We first met when I was seventeen, and we were both freshmen in college. Actually, the first day of freshman orientation. We were both wearing beanies. He became one of my really good friends. We’d not seen each other since a year or two after he graduated.
We reconnected over Facebook about two years ago. He posted something that didn’t really sound like him, so I messaged him and asked if he was okay. We found out that we’d both gotten divorced the previous year. Messages led to texts, texts led to phone calls, which led to phone calls every day...
When the school year was over, I flew back east. I left my daughter with her amazing grandparents and hopped on a train to Connecticut to visit him. About a half an hour before my stop, panic set it. So I started frantically texting my girlfriends. “whatthehellamidoing?” “thisiscrazyRIGHT?” “whatifitsweird?” "ohmyGodohmyGodohmyGod" "heeeelpmeeeee." They were all reassuring, which made me wonder if I needed new friends.
The Jedi Council was far too calm.
As the train pulled into the station, I tried not to think about the fact that the last time he’d seen me I was 20 years younger. The train slowed, I moved to an exit door- I picked the one farther away from me to buy myself some time. When the doors opened up, he was standing directly in front of me. Understand- extremely long platform, many, many doors. And there he was, standing maybe six feet from me, smiling. If it was a movie, I’d have proclaimed it VERY bad writing.
I knew I was in love with him one beautiful summer day. We took a drive to this lovely little seaside town. We got coffee, and wandered down to a little park overlooking the bay. We sat on a bench. He knelt down, took off my sandals, sat next to me and pulled my feet into his lap. We sat in the sunshine, looking at the water and not really talking. We just sat there, for at least an hour. I didn’t feel like I should be doing something else. I didn’t feel like I needed to entertain him, or to be entertained. It was enough just to be with him. I was still. And just like that, I knew.
My friend was right. She's a little annoying, that one.
I was right too, by the way. I really do enjoy being right. I didn’t fall in love. Falling sounds accidental, because it is. It’s pheromones, and timing. We walked into love, eyes wide open, bruised and with hard won wisdom. It helps that we’d already loved each other for 25 years. The love just changed. Grew.
There is a terrible beauty in love the second time around. You have two people who have known great loss, whose characters have been distilled by battle and grief. Two people who come to the relationship with scars and walls, and also with tender spots- wounds yet unhealed that trigger strong reactions.

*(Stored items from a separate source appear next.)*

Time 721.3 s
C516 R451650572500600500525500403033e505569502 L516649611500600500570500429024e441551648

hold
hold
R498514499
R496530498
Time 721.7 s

Being in love is one thing, but trusting yourself to be in a relationship is another. I didn't really trust myself until we had our first argument. I got hurt- I honestly don't even remember over what- and my reaction was, Oh, HELL no! That sounds negative, but it is decidedly not. Even though I had that reaction, and honestly, it was likely disproportionate to what had actually happened, it reassured me that I had boundaries, and that I would stand up for myself.

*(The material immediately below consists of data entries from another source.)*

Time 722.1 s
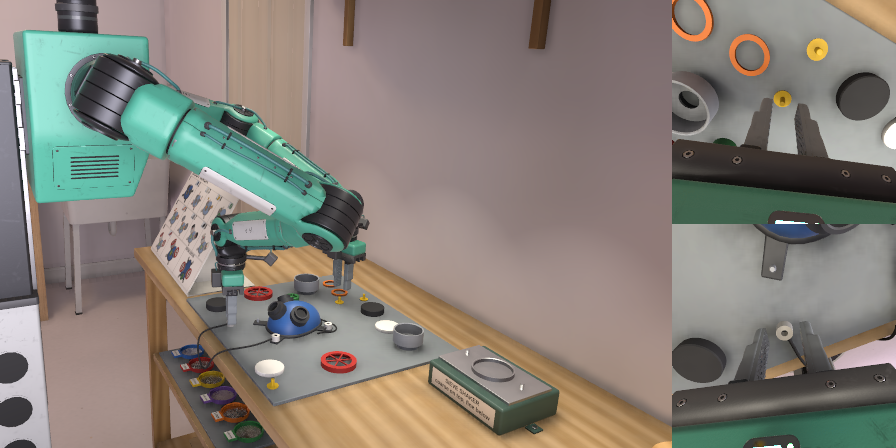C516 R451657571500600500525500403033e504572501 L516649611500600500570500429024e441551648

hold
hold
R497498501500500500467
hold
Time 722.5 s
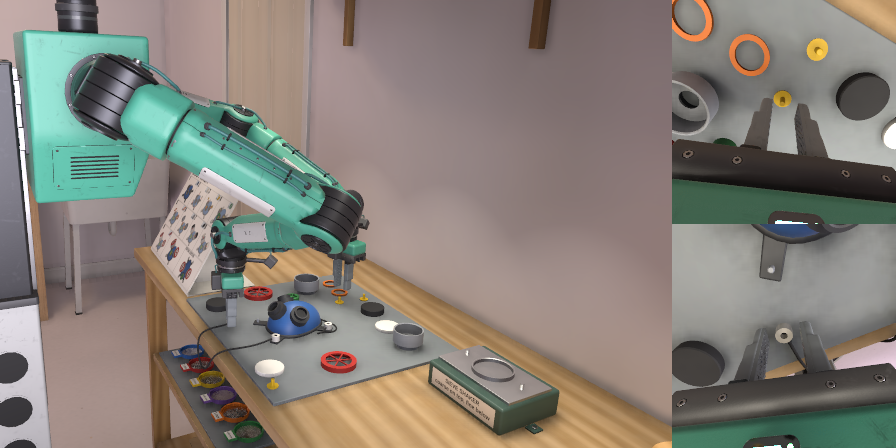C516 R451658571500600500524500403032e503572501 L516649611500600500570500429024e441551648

The past few years have taught me that you cannot give away what you do not have. You need to look out for yourself and advocate for yourself, so that you can give of yourself to others. If it comes down to it, I pick me. That may sound selfish. I don't think it is. I am the love of my life, in the end. And knowing that allows me to love him freely and without fear- because even if it all goes to hell in a handbasket, I know I will survive. And I won't be alone. I'll have ME.